WinPatrol (www.winpatrol.com/download.html) Keep this fine program activated to block a lot of threats
Spyware Blaster (http://www.javacoolsoftware.com/spywareblaster.html) It will prevent most spyware from ever being installed. No scan to run, just update about once a week and enable all protection.
Spyware Guard (http://www.javacoolsoftware.com/spywareguard.html) It offers realtime protection from spyware installation attempts, again, no scan to run, just install it and let it do its thing.
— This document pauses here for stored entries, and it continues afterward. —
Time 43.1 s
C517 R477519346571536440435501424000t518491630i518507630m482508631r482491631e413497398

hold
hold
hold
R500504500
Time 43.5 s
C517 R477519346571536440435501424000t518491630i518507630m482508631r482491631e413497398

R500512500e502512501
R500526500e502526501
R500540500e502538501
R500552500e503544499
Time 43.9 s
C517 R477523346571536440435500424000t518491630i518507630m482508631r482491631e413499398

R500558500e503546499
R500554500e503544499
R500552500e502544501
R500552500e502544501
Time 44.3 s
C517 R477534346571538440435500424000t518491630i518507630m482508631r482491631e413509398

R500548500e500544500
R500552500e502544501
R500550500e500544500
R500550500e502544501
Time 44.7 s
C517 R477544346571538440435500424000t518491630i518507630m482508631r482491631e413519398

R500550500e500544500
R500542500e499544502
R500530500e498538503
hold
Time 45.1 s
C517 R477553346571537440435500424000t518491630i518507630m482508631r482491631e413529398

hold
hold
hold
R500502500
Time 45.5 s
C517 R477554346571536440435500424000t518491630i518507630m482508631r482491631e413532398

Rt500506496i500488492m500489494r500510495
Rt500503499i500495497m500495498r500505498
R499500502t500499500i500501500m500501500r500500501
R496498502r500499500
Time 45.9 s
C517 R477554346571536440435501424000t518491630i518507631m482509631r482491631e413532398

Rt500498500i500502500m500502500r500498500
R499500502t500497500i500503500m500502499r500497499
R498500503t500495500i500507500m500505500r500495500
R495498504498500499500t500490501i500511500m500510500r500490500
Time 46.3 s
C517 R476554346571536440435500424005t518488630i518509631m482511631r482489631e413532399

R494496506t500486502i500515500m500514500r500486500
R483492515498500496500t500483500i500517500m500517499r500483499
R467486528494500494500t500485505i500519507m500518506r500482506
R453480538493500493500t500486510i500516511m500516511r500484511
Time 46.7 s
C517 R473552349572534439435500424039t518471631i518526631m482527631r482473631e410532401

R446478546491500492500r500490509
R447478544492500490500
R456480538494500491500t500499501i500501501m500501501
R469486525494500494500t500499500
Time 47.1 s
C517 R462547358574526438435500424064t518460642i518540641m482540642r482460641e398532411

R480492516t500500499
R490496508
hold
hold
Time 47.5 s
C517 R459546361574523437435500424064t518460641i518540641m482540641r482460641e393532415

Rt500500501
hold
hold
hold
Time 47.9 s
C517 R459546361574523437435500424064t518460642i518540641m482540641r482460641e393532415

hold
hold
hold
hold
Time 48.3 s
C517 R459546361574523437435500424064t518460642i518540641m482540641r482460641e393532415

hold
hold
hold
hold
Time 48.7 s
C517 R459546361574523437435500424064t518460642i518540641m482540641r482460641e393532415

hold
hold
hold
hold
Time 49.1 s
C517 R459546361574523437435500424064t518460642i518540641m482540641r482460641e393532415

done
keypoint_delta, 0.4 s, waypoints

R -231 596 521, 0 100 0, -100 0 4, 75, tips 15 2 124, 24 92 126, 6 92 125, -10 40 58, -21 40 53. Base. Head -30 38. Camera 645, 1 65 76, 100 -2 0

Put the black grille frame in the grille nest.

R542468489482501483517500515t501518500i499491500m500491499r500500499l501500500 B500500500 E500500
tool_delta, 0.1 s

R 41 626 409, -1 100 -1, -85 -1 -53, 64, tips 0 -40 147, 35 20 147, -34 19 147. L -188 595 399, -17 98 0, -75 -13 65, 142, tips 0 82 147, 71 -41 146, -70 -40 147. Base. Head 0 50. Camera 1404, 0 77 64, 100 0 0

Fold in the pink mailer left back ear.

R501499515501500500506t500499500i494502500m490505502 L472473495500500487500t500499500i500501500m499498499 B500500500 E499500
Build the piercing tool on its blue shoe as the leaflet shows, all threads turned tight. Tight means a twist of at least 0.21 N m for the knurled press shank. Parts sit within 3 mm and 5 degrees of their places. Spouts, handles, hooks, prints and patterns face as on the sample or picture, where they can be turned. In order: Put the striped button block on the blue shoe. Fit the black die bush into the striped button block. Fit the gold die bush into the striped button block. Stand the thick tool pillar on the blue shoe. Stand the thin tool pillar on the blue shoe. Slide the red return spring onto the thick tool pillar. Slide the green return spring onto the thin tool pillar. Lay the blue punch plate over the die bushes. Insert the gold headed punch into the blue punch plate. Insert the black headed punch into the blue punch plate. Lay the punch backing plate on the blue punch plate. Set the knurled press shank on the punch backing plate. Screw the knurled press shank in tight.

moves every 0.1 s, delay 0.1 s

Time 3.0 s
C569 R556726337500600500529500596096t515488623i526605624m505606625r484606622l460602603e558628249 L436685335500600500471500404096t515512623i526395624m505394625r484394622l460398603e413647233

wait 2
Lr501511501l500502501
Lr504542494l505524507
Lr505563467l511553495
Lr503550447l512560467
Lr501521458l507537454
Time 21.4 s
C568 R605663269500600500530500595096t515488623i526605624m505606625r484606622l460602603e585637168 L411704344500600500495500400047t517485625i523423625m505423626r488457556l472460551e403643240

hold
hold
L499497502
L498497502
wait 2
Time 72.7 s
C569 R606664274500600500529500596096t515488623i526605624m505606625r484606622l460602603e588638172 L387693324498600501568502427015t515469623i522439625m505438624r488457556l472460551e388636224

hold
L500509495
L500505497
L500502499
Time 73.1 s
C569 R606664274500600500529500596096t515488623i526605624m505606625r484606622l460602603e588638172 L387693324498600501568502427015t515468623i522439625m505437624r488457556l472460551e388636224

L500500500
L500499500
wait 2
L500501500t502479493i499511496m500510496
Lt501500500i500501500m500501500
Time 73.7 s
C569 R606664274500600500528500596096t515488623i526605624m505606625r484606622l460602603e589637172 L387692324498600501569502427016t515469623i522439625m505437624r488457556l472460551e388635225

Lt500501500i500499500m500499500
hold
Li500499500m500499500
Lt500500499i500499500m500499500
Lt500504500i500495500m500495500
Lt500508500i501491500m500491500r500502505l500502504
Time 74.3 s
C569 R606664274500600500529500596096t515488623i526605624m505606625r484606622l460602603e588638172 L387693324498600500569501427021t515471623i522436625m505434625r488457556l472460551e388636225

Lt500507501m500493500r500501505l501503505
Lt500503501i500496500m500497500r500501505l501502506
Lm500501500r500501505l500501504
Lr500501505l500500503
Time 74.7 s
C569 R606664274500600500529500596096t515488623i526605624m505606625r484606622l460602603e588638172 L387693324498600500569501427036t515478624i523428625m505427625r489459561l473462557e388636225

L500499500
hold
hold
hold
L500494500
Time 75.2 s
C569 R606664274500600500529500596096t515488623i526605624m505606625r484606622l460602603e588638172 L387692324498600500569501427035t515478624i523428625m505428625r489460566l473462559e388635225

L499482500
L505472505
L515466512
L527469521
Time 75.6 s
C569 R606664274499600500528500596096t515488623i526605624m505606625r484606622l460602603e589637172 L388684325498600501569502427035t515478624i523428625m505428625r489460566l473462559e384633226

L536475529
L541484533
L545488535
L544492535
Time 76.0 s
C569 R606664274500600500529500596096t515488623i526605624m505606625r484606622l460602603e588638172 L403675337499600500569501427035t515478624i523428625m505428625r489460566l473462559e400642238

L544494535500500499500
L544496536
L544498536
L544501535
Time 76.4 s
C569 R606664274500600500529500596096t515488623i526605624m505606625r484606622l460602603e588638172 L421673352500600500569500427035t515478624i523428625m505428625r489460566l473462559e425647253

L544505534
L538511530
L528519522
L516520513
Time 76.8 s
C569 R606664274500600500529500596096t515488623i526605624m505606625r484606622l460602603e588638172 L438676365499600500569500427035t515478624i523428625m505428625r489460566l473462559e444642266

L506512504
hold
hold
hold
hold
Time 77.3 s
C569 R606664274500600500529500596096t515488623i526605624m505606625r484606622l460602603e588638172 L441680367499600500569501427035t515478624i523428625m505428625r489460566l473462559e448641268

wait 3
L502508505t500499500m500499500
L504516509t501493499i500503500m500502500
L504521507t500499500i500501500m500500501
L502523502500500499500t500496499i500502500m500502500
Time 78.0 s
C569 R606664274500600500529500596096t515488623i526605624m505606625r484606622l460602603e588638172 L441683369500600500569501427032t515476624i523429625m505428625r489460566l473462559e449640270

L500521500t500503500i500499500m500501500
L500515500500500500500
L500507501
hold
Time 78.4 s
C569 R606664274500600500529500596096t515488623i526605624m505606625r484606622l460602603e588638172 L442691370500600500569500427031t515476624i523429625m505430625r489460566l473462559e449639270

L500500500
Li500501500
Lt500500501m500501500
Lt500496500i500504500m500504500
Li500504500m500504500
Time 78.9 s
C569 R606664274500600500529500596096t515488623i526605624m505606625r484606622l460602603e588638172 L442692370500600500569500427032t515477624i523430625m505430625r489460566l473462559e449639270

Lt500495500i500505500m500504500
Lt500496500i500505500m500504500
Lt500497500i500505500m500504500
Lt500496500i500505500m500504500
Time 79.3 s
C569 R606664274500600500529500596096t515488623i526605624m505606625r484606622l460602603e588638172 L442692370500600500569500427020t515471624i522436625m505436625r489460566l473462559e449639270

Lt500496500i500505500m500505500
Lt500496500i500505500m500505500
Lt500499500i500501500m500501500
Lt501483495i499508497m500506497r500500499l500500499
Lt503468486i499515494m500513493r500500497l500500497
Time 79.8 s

IE-Spyad (http://www.pcworld.com/downloads/file/fid,23332-order,1-page,1-c,antispywaretools/description.html)
IE-Spyad places over 6000 web sites and domains in the IE Restricted list which will severely impair attempts to infect your system. It basically prevents any downloads (cookies etc) from the sites listed, although you will still be able to connect to the sites.
Firefox 3 (http://www.mozilla.org/products/firefox/) It has more features and is a lot more secure than IE. It is a very easy and painless download and install, it will no way interfere with IE, you can use them both.
Safe Surfn
Ken
DU Chris
2010-12-07, 18:56
Hi Ken545,
Thanks again for all your help and for recommending software to prevent further infection. People like yourself are true philanthropists.
Thank you Chris,
You take care now .
Ken :)
Since this issue appears to be resolved ... this Topic has been closed. Glad I could help.